I was nauseous. Seriously. I came about
this
close to throwing up.
And what would he do to me if I said no to him?
He nuzzled his face into my chest.
He started kissing me.
“Wonder Twins, right?” he whispered in my ear.
“Yeah,” I said. “Wonder Twins.” But everything inside me was shouting,
No, no no! I’m not your Wonder Twin, not if this is what you meant by the phrase!
He’d gotten it all wrong. The thought of a sexual relationship with him was so sickening to me that it made me want to turn my body inside out, to leave my body and its curves behind forever, go whispering away to a place where my body didn’t exist, where nobody would ever desire it again.
But it wasn’t that easy.
He was kissing me on the lips now. He was using his tongue!
I was terrified. I had to get away from him. As fast and far away as I could. The only safe choice I had in that moment, though, was to resist as subtly as I possibly could and endure until I found a way to get him to let me go. I’m pretty good at psychologically arming myself—I’ve been doing it for years in order to deal with Mom. But if Will turned violent—which I was afraid he might if I disobeyed him—if he physically restrained me from leaving the room, I had no defense against that. He’s way, way stronger than I am. I had to be careful, keep him thinking that I had infinite trust in him.
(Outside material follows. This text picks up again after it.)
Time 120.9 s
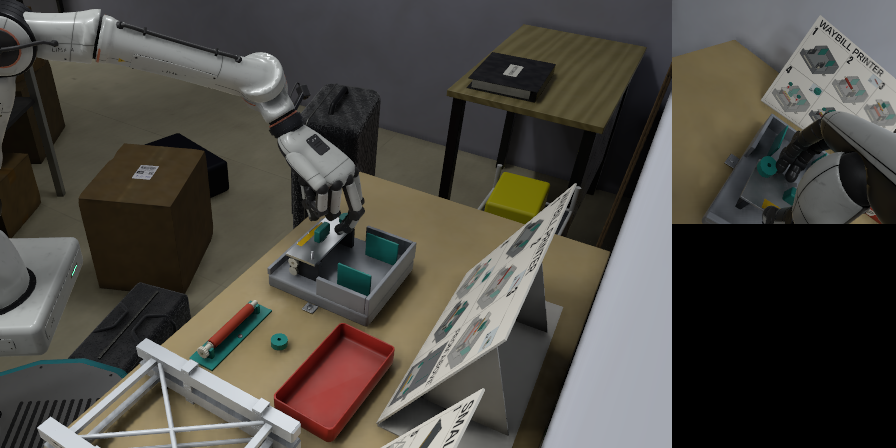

My arms still wrapped around him, I gazed deep into his eyes, hoping that instead of my fear, he’d see the expression on my face as lusty. I ran my finger along his scruffy face. “I desperately need something to drink,” I said. “I saw a Coke machine out by the office. One of those old kinds, with the bottles. I’m going to go get one. Then I’ll be right back. Okay?”
And oh my God, it worked. He released me.
I patted his knee reassuringly.
“I’ll be right back,” I said again. “Promise.”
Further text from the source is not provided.